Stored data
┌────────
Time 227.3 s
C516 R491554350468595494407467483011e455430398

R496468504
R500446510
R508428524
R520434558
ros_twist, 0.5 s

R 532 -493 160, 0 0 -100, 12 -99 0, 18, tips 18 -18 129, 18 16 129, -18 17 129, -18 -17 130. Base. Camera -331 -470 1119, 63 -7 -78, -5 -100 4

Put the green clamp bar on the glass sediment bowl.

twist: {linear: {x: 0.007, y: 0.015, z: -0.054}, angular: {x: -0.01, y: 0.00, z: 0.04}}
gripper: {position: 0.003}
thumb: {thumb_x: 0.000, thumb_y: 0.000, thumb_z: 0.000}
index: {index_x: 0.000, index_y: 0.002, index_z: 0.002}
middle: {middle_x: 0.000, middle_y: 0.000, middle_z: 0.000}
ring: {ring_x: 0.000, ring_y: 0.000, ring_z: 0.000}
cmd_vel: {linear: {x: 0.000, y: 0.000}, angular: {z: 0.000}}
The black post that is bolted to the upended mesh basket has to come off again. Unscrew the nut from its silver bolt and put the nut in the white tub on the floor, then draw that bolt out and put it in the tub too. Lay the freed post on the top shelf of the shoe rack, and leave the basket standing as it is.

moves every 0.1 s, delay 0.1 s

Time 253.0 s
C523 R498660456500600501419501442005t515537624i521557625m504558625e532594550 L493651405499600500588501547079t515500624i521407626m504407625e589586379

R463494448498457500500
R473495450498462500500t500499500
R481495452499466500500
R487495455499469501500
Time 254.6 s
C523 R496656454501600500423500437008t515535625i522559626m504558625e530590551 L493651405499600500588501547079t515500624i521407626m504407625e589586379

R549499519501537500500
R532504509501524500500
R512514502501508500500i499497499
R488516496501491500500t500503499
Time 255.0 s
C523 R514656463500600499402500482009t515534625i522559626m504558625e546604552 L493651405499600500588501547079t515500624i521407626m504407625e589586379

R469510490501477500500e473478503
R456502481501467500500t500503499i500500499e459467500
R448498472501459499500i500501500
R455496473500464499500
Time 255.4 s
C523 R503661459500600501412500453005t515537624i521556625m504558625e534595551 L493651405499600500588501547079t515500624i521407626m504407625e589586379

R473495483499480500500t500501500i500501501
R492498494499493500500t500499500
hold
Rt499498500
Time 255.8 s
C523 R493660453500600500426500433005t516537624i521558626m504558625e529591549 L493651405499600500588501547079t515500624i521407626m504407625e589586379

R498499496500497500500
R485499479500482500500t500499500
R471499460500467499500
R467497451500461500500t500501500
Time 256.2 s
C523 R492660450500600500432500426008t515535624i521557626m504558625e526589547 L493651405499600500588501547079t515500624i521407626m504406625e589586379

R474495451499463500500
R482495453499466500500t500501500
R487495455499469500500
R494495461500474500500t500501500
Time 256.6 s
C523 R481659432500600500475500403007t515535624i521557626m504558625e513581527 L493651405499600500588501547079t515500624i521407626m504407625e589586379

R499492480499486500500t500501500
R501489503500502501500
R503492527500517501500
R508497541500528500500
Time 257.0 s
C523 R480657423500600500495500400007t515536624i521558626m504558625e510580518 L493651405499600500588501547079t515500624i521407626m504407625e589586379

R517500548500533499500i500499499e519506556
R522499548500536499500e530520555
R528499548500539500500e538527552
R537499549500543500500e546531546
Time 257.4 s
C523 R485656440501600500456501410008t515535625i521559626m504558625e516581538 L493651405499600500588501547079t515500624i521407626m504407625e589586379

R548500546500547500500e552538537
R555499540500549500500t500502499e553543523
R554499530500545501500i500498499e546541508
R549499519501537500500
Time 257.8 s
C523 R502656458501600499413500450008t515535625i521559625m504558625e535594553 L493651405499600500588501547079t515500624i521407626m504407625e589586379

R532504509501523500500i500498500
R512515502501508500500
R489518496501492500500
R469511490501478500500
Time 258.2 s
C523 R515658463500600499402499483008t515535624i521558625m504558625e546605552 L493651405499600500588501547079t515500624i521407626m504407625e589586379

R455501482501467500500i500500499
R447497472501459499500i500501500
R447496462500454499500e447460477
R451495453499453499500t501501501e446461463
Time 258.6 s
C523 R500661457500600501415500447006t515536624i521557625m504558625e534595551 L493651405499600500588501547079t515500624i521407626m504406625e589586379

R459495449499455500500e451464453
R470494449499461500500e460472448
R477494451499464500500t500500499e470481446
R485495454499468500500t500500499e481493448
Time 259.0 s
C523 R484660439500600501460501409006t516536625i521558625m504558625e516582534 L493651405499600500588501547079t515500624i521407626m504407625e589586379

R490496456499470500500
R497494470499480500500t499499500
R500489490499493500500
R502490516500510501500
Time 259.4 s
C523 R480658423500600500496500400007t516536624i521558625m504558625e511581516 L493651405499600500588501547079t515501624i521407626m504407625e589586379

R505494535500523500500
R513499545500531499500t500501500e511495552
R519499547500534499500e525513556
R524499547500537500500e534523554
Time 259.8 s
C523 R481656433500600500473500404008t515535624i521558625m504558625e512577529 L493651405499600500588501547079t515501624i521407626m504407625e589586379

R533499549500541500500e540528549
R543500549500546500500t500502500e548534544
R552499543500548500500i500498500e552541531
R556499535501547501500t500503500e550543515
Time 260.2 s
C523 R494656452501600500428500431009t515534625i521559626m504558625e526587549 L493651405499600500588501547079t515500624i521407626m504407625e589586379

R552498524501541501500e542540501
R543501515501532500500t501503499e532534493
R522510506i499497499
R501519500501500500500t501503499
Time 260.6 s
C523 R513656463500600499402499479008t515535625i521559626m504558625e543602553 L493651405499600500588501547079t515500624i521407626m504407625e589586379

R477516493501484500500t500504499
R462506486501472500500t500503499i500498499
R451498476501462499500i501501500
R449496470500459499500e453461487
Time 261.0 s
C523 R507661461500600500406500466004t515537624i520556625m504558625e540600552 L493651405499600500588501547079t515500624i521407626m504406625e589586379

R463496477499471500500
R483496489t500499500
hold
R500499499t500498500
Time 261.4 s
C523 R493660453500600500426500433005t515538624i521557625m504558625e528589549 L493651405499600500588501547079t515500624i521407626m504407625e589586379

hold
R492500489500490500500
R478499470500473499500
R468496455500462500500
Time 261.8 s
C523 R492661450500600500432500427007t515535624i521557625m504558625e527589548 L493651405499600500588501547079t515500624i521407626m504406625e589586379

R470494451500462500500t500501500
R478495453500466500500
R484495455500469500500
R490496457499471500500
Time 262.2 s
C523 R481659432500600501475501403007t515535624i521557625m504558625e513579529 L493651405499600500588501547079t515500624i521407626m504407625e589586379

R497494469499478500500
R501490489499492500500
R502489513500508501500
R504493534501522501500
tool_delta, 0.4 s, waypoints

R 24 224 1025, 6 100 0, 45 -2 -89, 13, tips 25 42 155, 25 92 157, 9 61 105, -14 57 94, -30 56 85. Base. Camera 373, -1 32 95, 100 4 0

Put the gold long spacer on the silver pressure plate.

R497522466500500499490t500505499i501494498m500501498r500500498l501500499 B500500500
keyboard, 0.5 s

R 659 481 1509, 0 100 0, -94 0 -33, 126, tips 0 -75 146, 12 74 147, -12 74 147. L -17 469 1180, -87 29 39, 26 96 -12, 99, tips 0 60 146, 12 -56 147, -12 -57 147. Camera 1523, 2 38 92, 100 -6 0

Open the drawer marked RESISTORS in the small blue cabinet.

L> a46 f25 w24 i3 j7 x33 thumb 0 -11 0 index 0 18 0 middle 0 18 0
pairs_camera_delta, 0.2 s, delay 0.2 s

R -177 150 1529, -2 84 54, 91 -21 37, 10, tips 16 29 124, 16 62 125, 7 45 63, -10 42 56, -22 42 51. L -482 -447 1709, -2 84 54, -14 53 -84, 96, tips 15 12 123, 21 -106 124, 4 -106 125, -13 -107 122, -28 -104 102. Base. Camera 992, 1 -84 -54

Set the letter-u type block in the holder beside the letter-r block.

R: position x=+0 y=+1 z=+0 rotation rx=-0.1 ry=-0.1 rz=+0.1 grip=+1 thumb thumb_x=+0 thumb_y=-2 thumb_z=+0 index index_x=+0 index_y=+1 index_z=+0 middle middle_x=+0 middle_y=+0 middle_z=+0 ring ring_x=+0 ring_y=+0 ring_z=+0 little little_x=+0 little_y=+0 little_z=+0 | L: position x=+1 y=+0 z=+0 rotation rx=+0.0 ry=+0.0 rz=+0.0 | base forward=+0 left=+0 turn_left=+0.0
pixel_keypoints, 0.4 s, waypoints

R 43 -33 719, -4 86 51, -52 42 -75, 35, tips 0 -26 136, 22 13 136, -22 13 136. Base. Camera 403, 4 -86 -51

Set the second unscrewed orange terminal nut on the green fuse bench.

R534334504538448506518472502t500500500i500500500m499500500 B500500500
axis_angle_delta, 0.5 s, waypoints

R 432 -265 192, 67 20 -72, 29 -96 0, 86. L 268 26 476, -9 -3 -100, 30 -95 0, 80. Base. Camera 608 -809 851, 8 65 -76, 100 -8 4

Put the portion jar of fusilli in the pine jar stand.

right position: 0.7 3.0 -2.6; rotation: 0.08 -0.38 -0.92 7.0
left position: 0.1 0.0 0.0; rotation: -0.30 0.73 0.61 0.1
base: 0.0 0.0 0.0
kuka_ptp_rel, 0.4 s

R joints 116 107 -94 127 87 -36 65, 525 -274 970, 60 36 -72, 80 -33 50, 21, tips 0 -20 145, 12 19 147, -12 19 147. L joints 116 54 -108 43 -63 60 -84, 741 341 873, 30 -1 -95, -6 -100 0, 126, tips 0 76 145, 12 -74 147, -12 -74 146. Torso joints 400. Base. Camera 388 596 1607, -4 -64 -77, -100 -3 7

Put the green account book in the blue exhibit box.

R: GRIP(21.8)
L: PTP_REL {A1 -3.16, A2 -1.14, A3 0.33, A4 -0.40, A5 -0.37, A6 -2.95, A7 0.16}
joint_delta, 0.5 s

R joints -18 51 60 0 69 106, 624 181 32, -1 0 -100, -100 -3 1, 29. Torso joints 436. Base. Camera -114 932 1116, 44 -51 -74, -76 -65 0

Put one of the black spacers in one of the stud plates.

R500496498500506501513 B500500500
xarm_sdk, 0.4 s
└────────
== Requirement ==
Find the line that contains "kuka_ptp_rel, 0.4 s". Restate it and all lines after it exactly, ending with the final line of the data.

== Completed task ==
kuka_ptp_rel, 0.4 s

R joints 116 107 -94 127 87 -36 65, 525 -274 970, 60 36 -72, 80 -33 50, 21, tips 0 -20 145, 12 19 147, -12 19 147. L joints 116 54 -108 43 -63 60 -84, 741 341 873, 30 -1 -95, -6 -100 0, 126, tips 0 76 145, 12 -74 147, -12 -74 146. Torso joints 400. Base. Camera 388 596 1607, -4 -64 -77, -100 -3 7

Put the green account book in the blue exhibit box.

R: GRIP(21.8)
L: PTP_REL {A1 -3.16, A2 -1.14, A3 0.33, A4 -0.40, A5 -0.37, A6 -2.95, A7 0.16}
joint_delta, 0.5 s

R joints -18 51 60 0 69 106, 624 181 32, -1 0 -100, -100 -3 1, 29. Torso joints 436. Base. Camera -114 932 1116, 44 -51 -74, -76 -65 0

Put one of the black spacers in one of the stud plates.

R500496498500506501513 B500500500
xarm_sdk, 0.4 s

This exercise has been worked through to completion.